前两个步骤很简单,而且很惯用,在 Ref.table
中添加 End 列我们将有重叠的时间间隔,然后通过 Chrom
和时间间隔列来键入两个数据集(在v 1.9.5+中,您现在可以指定 by.x
和 by.y
),只需运行翻盖
The first two steps are simple and pretty much idiomatic, add an End column to Ref.table
so we will have overlaping intervals, then key both data sets by Chrom
and the interval columns (in v 1.9.5+ you can now specify by.x
and by.y
instead) and simply run foverlaps
library(data.table)
setDT(Ref.table)[, End := Split]
setkey(Ref.table)
setkey(setDT(data), Chrom, Start, End)
res <- foverlaps(data, Ref.table)
res
# Chrom Split End ID Start i.End Probes
# 1: 1 NA NA 1 1 900 899
# 2: 1 1000 1000 2 500 5000 4500
# 3: 2 2000 2000 3 1000 5000 4000
现在我们有了重叠,我们需要根据匹配增加数据集的大小。我们可以在 is.na(Split)

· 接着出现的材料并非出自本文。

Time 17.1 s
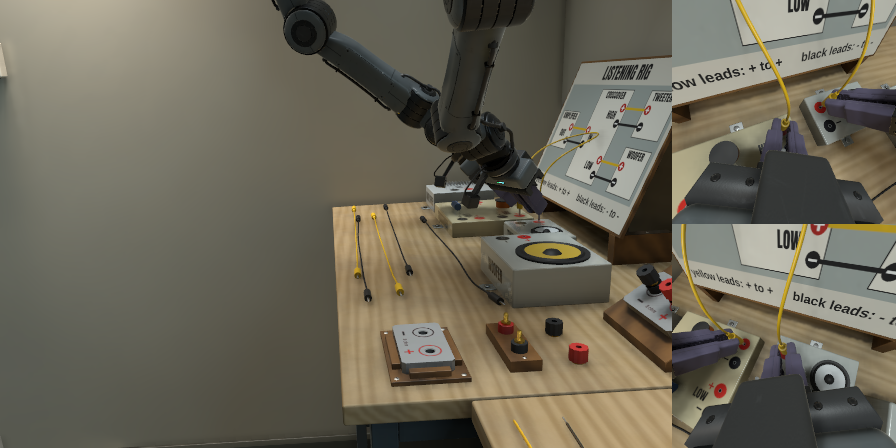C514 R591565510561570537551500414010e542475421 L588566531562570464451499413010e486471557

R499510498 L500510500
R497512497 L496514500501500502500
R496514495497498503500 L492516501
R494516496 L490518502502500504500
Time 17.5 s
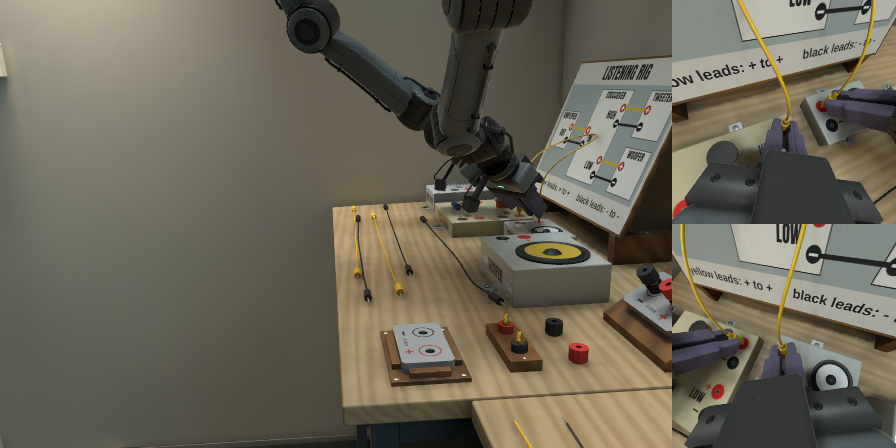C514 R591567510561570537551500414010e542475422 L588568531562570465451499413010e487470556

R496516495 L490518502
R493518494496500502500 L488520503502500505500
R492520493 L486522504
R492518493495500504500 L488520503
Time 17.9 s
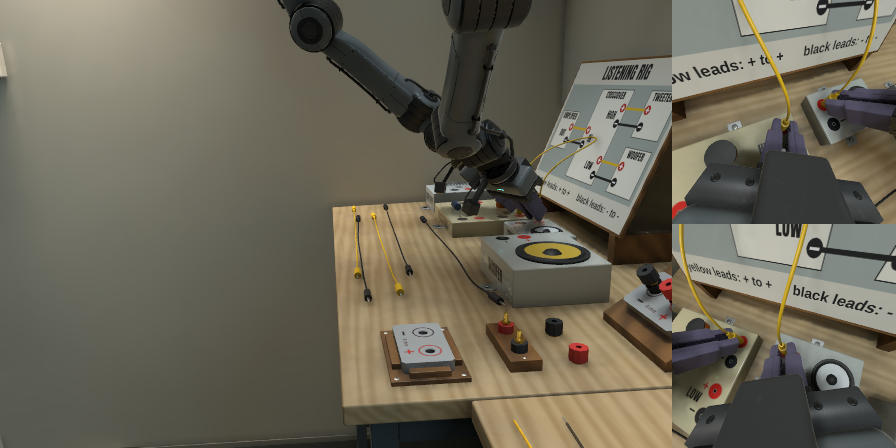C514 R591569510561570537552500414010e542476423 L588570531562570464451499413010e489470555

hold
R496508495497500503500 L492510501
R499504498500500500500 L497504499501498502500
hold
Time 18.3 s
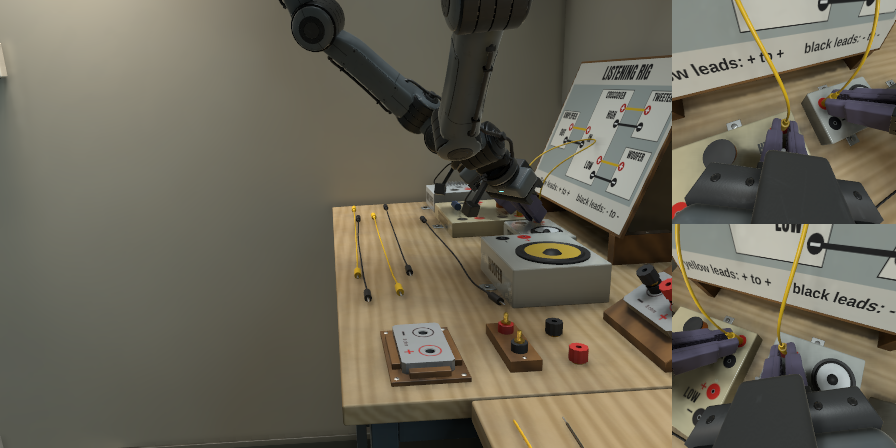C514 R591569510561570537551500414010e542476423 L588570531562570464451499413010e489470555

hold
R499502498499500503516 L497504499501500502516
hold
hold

上设置条件(这意味着未发现任何重叠)。我不确定这部分是否可以更有效地完成
Now that we have the overlaps, we need to increase the data set size according to our matches. We can condition this on is.na(Split)

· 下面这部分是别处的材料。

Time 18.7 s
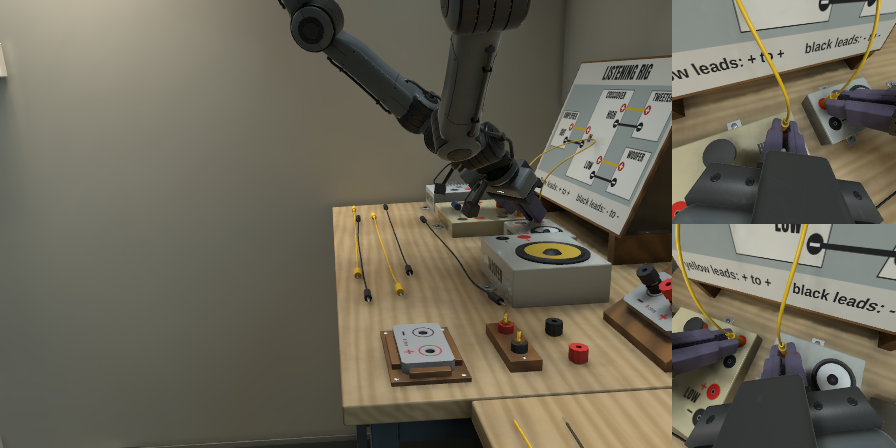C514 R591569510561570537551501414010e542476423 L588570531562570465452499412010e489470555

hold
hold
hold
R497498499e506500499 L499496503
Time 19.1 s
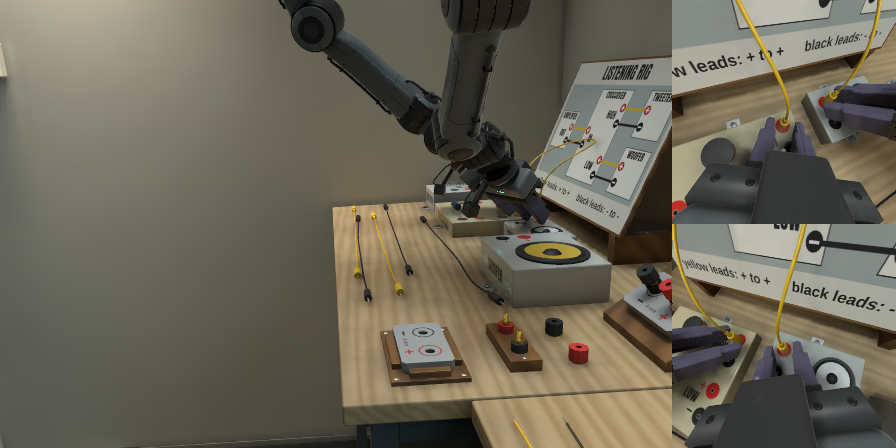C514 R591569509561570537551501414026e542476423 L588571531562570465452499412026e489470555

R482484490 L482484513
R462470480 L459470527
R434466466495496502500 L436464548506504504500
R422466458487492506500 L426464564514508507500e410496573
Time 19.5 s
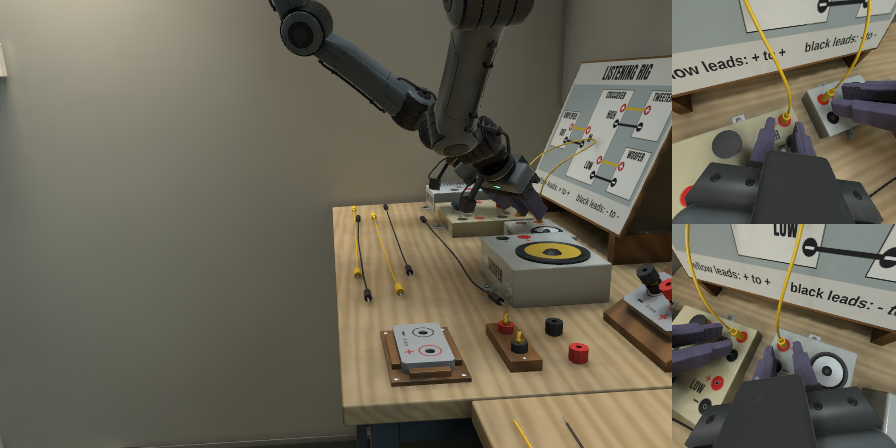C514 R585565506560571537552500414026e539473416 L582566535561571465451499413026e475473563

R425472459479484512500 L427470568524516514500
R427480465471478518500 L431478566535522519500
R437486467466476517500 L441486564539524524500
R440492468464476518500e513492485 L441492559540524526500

(which means no overlap was found). I'm not sure if this part could be done more efficiently
res2 <- res[, if(is.na(Split)) .SD else rbind(.SD, .SD), by = .(ID, Chrom)]
## Or, if you only have one row per group, maybe
## res2 <- res[, if(is.na(Split)) .SD else .SD[c(1L,1L)], by = .(ID, Chrom)]
现在,最后两个步骤将更新 End
和 Start
列,然后根据新列值选择 Probes
列
Now, the last two steps will update the End
and Start
columns and then the Probes
column according to the new column values
res2[!is.na(Split), `:=`(i.End = c(Split[1L], i.End[-1L]),
Start = c(Start[-1L], Split[1L] + 1L)),
by = .(ID, Chrom)]
res2[!is.na(Split), Probes := i.End - Start]
res2
# ID Chrom Split End Start i.End Probes
# 1: 1 1 NA NA 1 900 899
# 2: 2 1 1000 1000 500 1000 500
# 3: 2 1 1000 1000 1001 5000 3999
# 4: 3 2 2000 2000 1000 2000 1000
# 5: 3 2 2000 2000 2001 5000 2999
(您可以删除不需要的列)
(You can remove unwanted columns if you wish)
这篇关于R-将数据帧行分为两行的文章就介绍到这了,希望我们推荐的答案对大家有所帮助,也希望大家多多支持IT屋!